The 700 Club with Pat Robertson


TESTIMONY

Anneshia Freeman: An Addict's Last Chance

By Audra Smith
The 700 Club

CBN.com“My childhood from as early as I can remember was abuse. If I could sum it up, mental, emotional, spiritual, sexual abuse.”

Anneshia Freeman had an absent father and a mother with paranoid schizophrenia.

“I started developing a belief system that, compared to other people, there was something wrong with me,” she tells The 700 Club.

Because of her mental illness, Anneshia’s mother forced her children to read the Bible and pray on their knees for hours on end.

“I had a personal relationship with God, but it was distorted. I had asked God to come into my heart when I was seven or eight. I told my mom and I was so happy, but she was a religious fanatic. She operated out of a legalistic concept of God. It was a conditional relationship, and I had to be perfect. By the time I became an adolescent, I was like, ‘Why even try?’”

By high school, Anneshia found solace in drugs and alcohol. Her grades dropped as she looked for way to pay for her addictions.

“When I was 13, I looked like I was 21 or 22. I resembled an adult woman. I didn’t really think I was prostituting then, but it was. I was exchanging sexual favors for drugs and alcohol.”

Anneshia ran from her home life after her high school graduation.

“I was living in Chicago when my addiction kicked into high gear. I had been smoking marijuana, drinking alcohol, and occasionally snorting cocaine. I stopped paying bills. All of my money started going towards cocaine. Eventually my job sent me to rehab. I had to admit I had a problem, but I came home and got high the day after rehab,” she says. “The addiction got so bad, and I went back to Detroit. That’s when I got introduced to the crack cocaine subculture, and I started hanging out in the crack houses.”

She stayed on the streets for 12 years, the victim of physical beatings and rapes.

“I could see evil. I met evil there. I knew evil existed, but in those crack dens, I saw evil in an entirely different light.
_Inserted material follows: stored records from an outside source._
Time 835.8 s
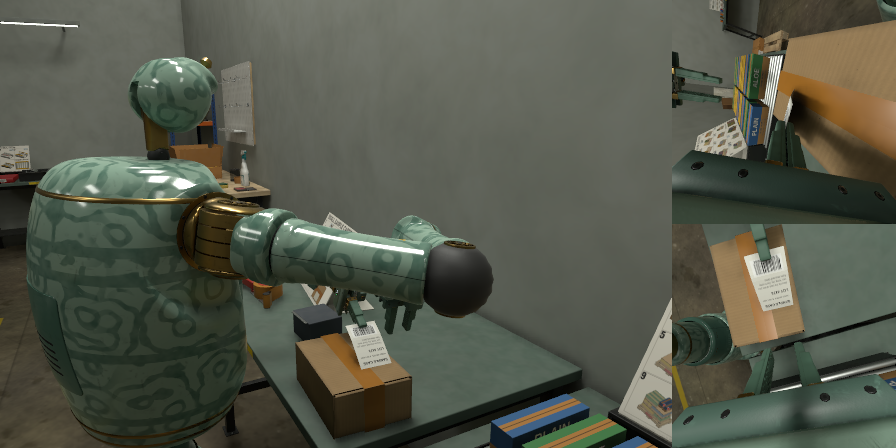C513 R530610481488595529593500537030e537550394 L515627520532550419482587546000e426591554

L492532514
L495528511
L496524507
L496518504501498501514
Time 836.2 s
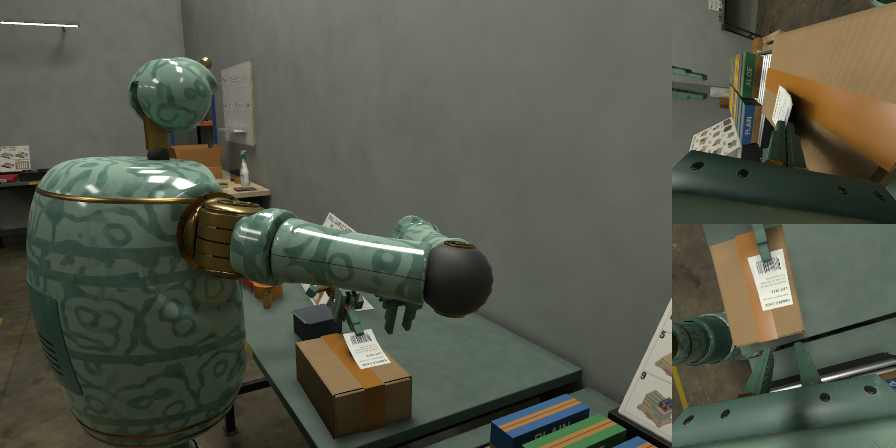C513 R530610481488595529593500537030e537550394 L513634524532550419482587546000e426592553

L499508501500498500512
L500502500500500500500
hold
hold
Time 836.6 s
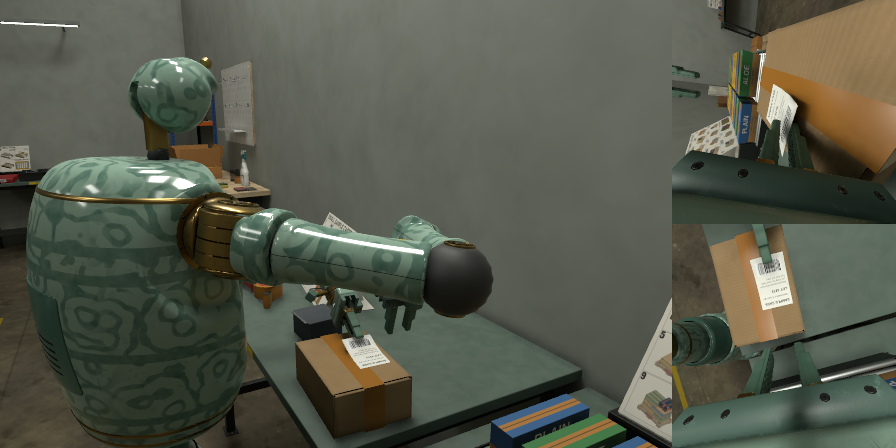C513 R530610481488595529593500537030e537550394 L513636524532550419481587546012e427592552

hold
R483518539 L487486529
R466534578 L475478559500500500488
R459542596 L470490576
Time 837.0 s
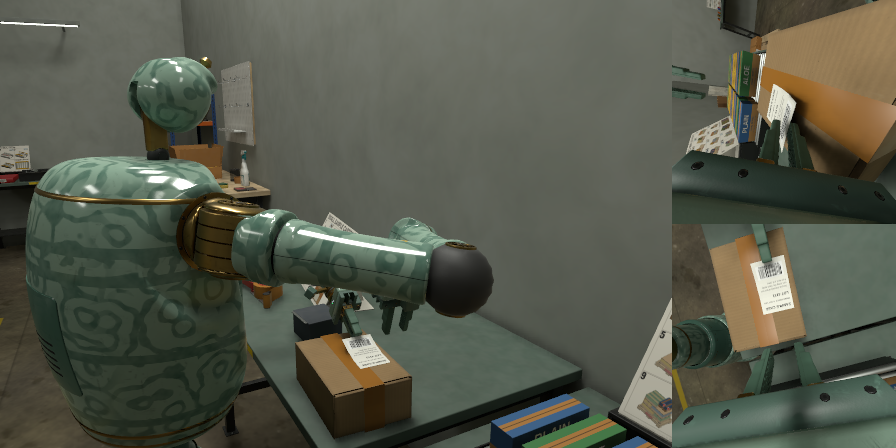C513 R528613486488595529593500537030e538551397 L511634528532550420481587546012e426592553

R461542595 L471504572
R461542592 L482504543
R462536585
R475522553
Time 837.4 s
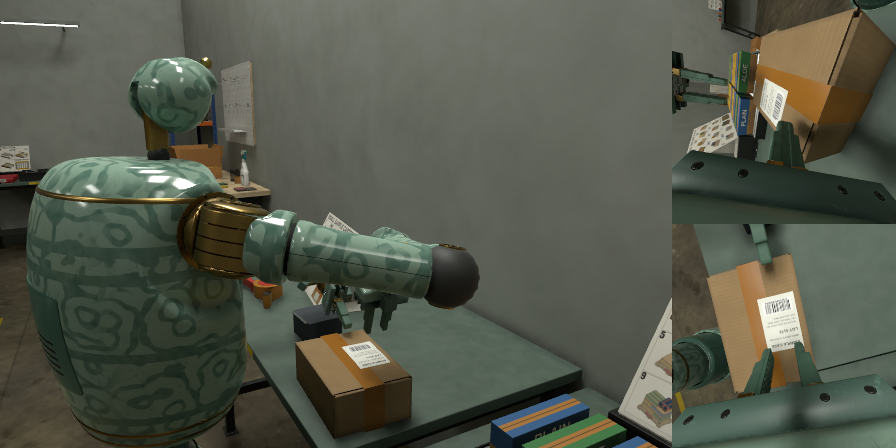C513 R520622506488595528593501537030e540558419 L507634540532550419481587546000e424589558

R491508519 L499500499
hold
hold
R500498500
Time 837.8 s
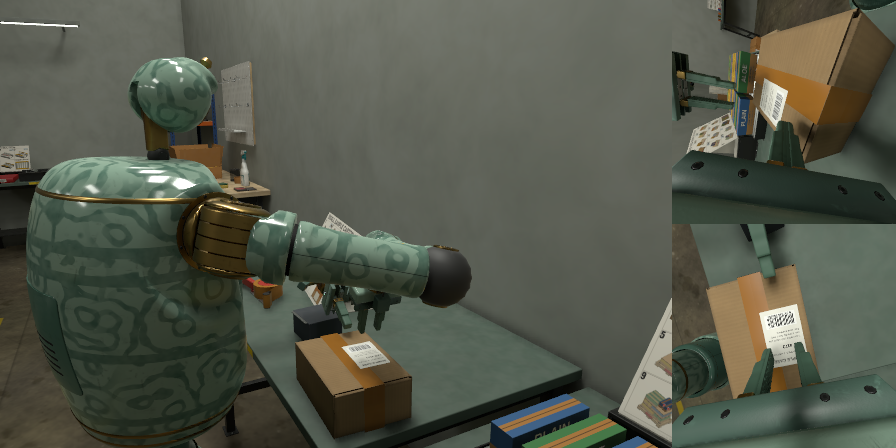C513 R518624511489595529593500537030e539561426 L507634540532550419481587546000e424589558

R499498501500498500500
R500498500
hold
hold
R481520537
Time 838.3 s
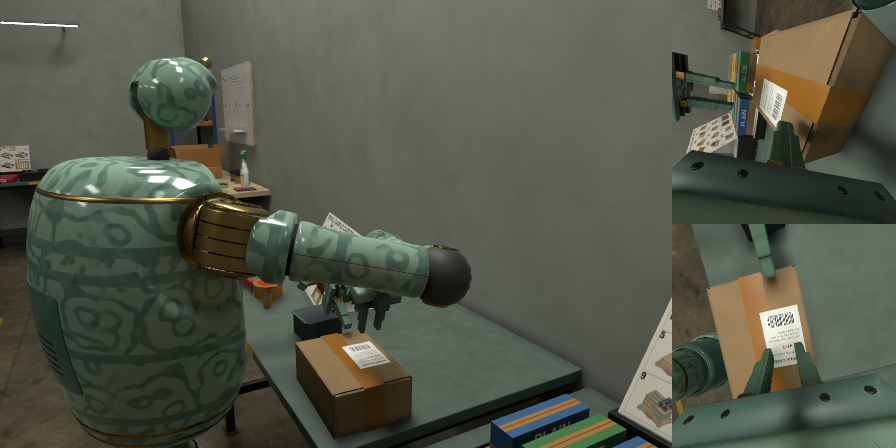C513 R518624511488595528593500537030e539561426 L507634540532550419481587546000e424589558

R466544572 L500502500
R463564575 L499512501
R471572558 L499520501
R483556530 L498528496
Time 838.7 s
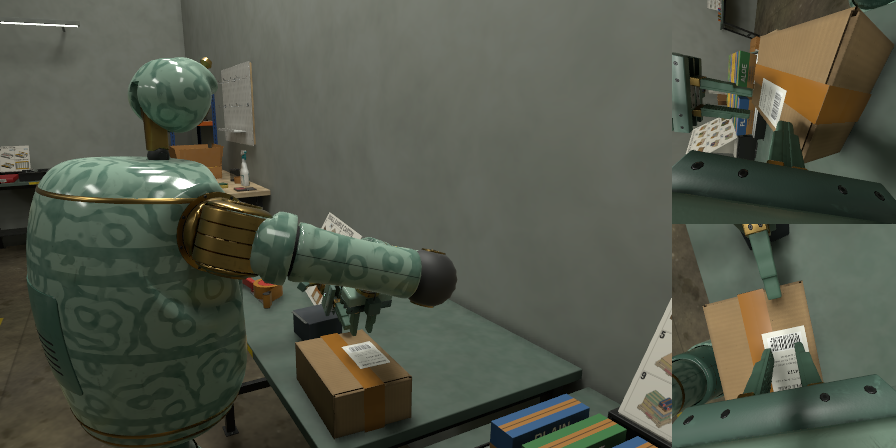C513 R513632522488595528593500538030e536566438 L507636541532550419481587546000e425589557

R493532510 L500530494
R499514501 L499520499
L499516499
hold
There were so many times when I had pistols to my head literally -- pistols to my head of somebody who had their hands around my throat choking me. That goes along with prostituting, living and being in crack houses, and owing ‘dope boys’ money.”

She continues, “I felt convicted. I knew that some of the things that I was engaging in were an abomination to God. I knew that but I had to have the drugs.”

Anneshia could not handle her life of addiction anymore.  She went outside to the nearest bus stop.

“I had no plans to get on that bus. I was going to commit suicide. I had a made up mind, and I was timing my leap into the street. A gentleman walked up behind me and stopped and said, ‘Don’t you dare give up.’ I believe that man was an angel. I don’t know if he was or if he was just somebody used right then in that point, because I was getting ready to leave here.

“I was like, wow! You mean, there’s a God out there that cared whether or not a prostitute and crack addict is getting ready to take her life and He would speak to me through somebody who didn’t know me and didn’t know what I was about to do?”

Shortly after that day at the bus stop, Anneshia made the decision to let God change her life.

“I was walking away from a crack motel, and I heard God say in my spirit, ‘Choose you this day who you will serve.’ It was like not only had God shown me Himself, but He had shown me Satan’s kingdom uncut and raw. I knew right then in my spirit if I didn’t leave at that particular moment, I would die there. That was August 7, 2000, and I have not used another drug, any type of mood-altering substance, including alcohol. I haven’t used anything since that day.”

Anneshia started going to church and completed several addiction programs.

She says, “The cross means so much to me. It means that I have access now. When He died, He let me know, ‘I love you even though you sin. I don’t love your sin, but I love you’ and He saved me. He’s given me a life that is beyond anything I could have imagined.”

In the last ten years, Anneshia has completed three degrees, including an MBA. Today, she is a certified addictions counselor and has developed a city-wide program to help prostitutes get off the streets.

“God has given me this gift,” she says. “He has set me free, and he’s using me to help other women. So it’s amazing. I would say that if you think you’re too far gone. That is a lie straight from the put of hell. No matter what you have done. God can turn your life around, and He’s not going to just turn it around a little bit. He can turn it all around until you don’t even recognize your life.”